Descubriste nidos dentro mi cuerpo,
hallaste cantos que se escondían trémulos tras las ramas y la nieve.
Penetraste los sueños de las hojas moradas por el beso del invierno
y echaste a volar a las aves renacidas hacia los cielos,
más allá del alcance de mi piel.
Gorriones azules revolotean en el éter que emerge de tus dedos
cuando oprimes los ojos del sol en mi interior.
Liberas hacia tus cielos a las palomas de ese planeta
deshabitado por humanos, las desatas en un grito que traspasa las atmósfera de mis ojos.
Temo que mis aves extraterrestres no puedan respirar y resistir el vuelo en tu cielo,
son luces fugaces de un amanecer en lecho de muerte.

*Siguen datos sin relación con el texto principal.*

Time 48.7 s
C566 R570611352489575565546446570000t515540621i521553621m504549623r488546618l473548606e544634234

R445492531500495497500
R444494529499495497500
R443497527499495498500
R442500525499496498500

Temo que no puedan regresar a casa después de la súbita liberación,
sino que escondan sus cantos en los nidos de tu corteza hasta dar vida en tus asteroides.
Cuán profunda es la voz de tus besos que viaja a través del vacío de caña
que divide mi cuerpo, poblando con sus ecos los campos sin fin que extiende mi alma.
Desentierras nidos, cascarones caídos en la tierra, revives los huesos de los pájaros
para que arrastren sus júbilos y lamentos por la urna de tu lecho.
Escoges la noche para despertar todo este nido que estremece el aire
y la paz de las estrellas antes de transformarse en el rocío del día.
Disfrutas usar como dedos las manecillas del reloj noctámbulo,
para arrancar de sus cúpulas a las mariposas brillantes del firmamento
donde te enorgulleces por ser el hombre capaz transgredir mi espacio.
Cascarones abiertos para que las almas de mis pájaros respiren tu atmósfera.
Oh, cuántos gritos en libertad montan sus almas.